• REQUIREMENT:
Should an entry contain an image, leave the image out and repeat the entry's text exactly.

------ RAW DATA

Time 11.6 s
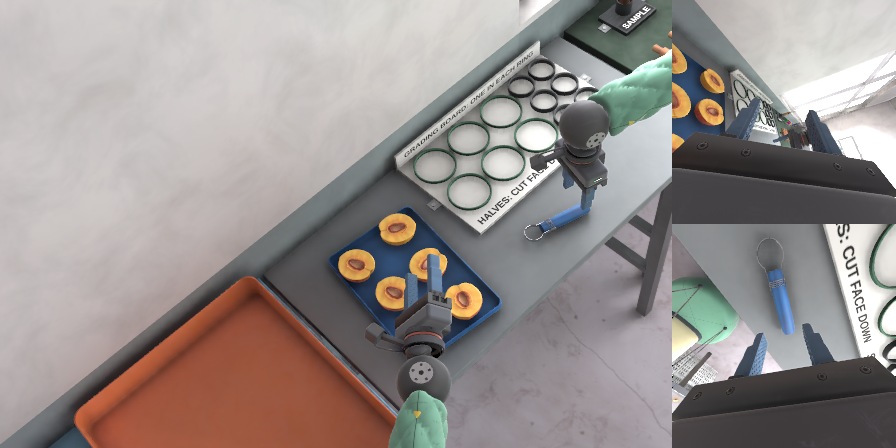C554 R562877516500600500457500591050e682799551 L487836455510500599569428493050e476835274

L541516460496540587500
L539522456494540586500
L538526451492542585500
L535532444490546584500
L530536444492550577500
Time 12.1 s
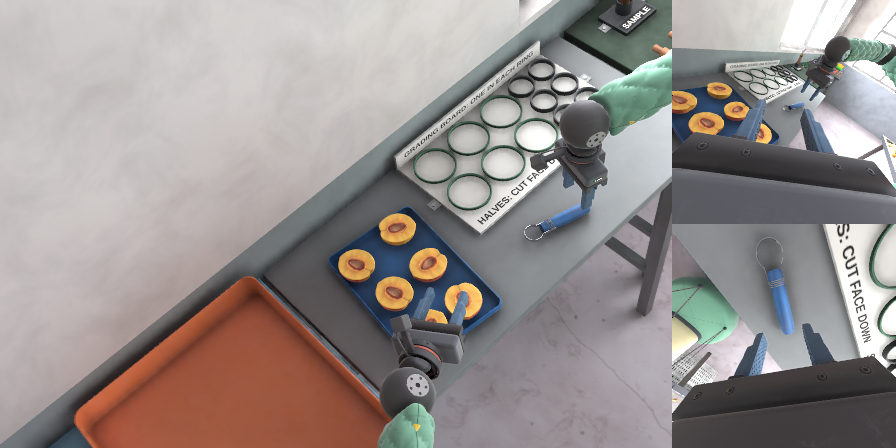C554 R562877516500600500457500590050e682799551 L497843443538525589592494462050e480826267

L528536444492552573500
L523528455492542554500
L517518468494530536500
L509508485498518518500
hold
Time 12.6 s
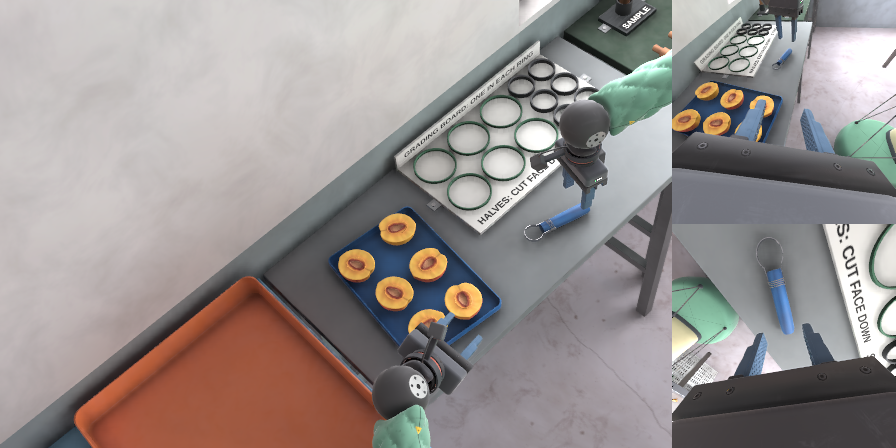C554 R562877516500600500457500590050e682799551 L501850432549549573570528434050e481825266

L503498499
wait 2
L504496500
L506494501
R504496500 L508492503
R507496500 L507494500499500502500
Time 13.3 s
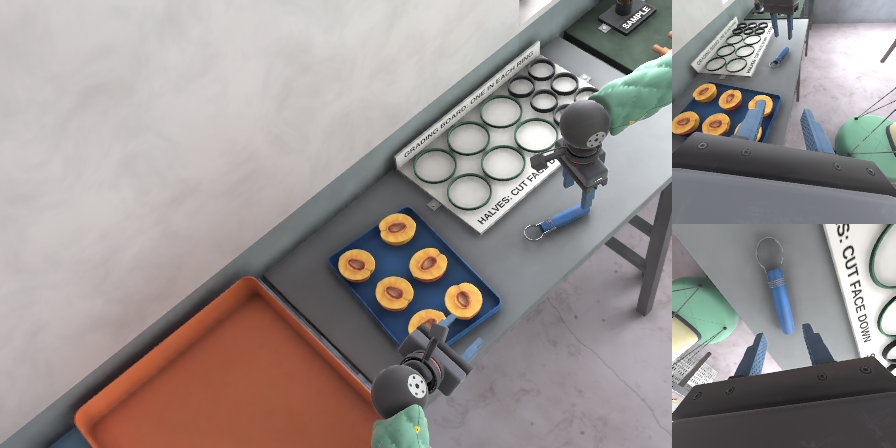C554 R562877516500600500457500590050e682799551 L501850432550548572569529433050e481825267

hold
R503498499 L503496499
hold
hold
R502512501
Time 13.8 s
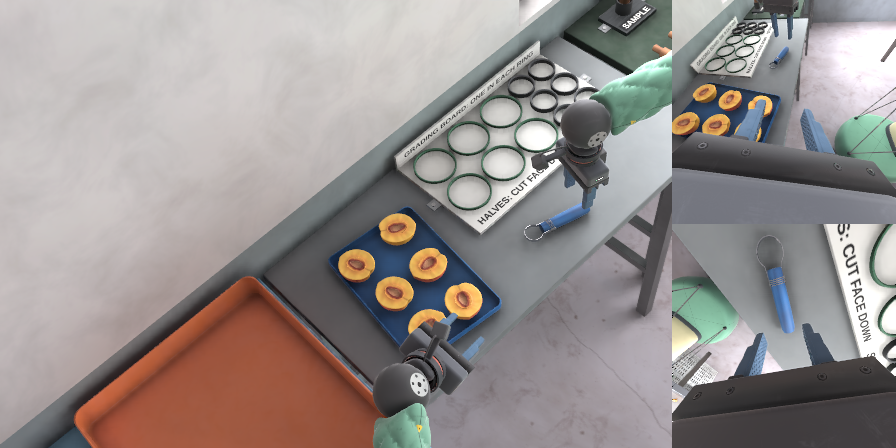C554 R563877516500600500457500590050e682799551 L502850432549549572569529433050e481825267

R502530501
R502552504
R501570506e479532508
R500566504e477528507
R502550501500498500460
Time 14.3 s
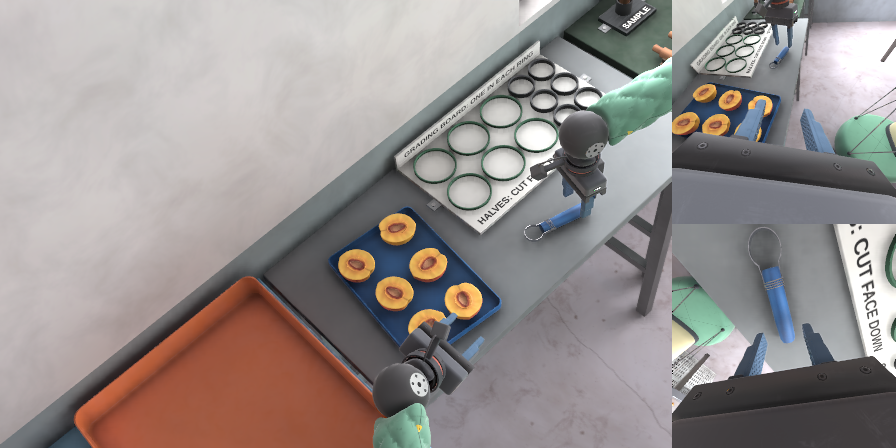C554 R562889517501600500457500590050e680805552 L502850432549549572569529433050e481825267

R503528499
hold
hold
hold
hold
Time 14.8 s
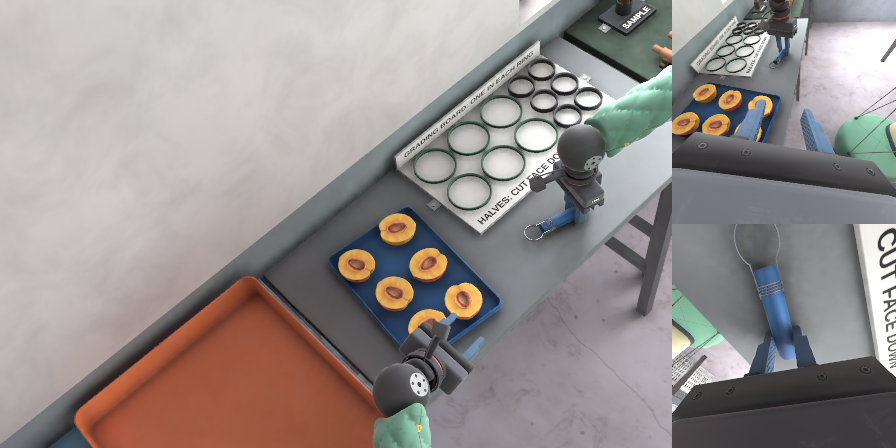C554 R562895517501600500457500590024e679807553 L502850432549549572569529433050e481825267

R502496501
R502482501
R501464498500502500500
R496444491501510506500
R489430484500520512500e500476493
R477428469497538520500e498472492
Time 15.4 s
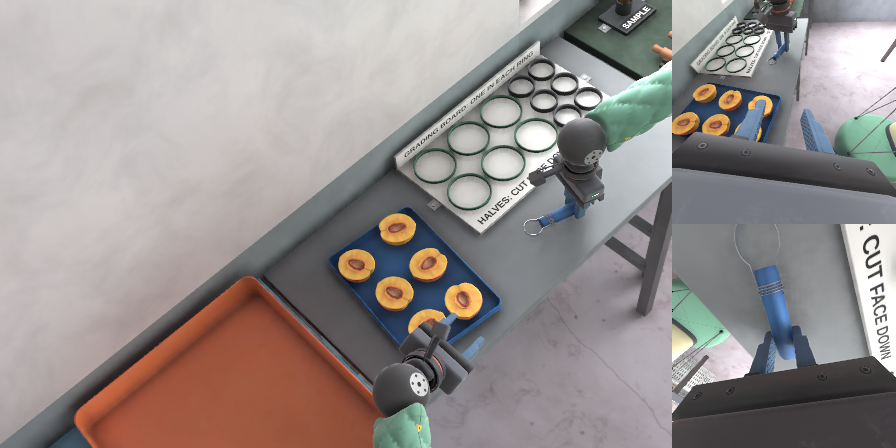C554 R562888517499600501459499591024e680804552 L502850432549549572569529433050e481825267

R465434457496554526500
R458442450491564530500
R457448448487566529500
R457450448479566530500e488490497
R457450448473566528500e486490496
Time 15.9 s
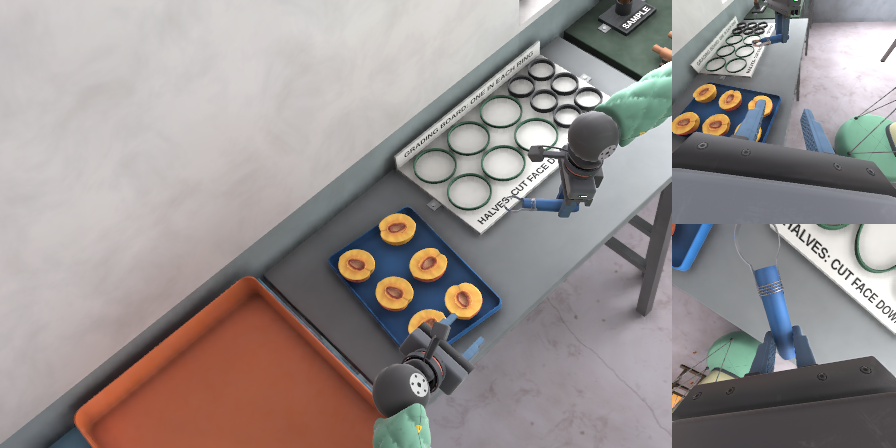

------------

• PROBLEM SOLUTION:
Time 11.6 s
C554 R562877516500600500457500591050e682799551 L487836455510500599569428493050e476835274

L541516460496540587500
L539522456494540586500
L538526451492542585500
L535532444490546584500
L530536444492550577500
Time 12.1 s
C554 R562877516500600500457500590050e682799551 L497843443538525589592494462050e480826267

L528536444492552573500
L523528455492542554500
L517518468494530536500
L509508485498518518500
hold
Time 12.6 s
C554 R562877516500600500457500590050e682799551 L501850432549549573570528434050e481825266

L503498499
wait 2
L504496500
L506494501
R504496500 L508492503
R507496500 L507494500499500502500
Time 13.3 s
C554 R562877516500600500457500590050e682799551 L501850432550548572569529433050e481825267

hold
R503498499 L503496499
hold
hold
R502512501
Time 13.8 s
C554 R563877516500600500457500590050e682799551 L502850432549549572569529433050e481825267

R502530501
R502552504
R501570506e479532508
R500566504e477528507
R502550501500498500460
Time 14.3 s
C554 R562889517501600500457500590050e680805552 L502850432549549572569529433050e481825267

R503528499
hold
hold
hold
hold
Time 14.8 s
C554 R562895517501600500457500590024e679807553 L502850432549549572569529433050e481825267

R502496501
R502482501
R501464498500502500500
R496444491501510506500
R489430484500520512500e500476493
R477428469497538520500e498472492
Time 15.4 s
C554 R562888517499600501459499591024e680804552 L502850432549549572569529433050e481825267

R465434457496554526500
R458442450491564530500
R457448448487566529500
R457450448479566530500e488490497
R457450448473566528500e486490496
Time 15.9 s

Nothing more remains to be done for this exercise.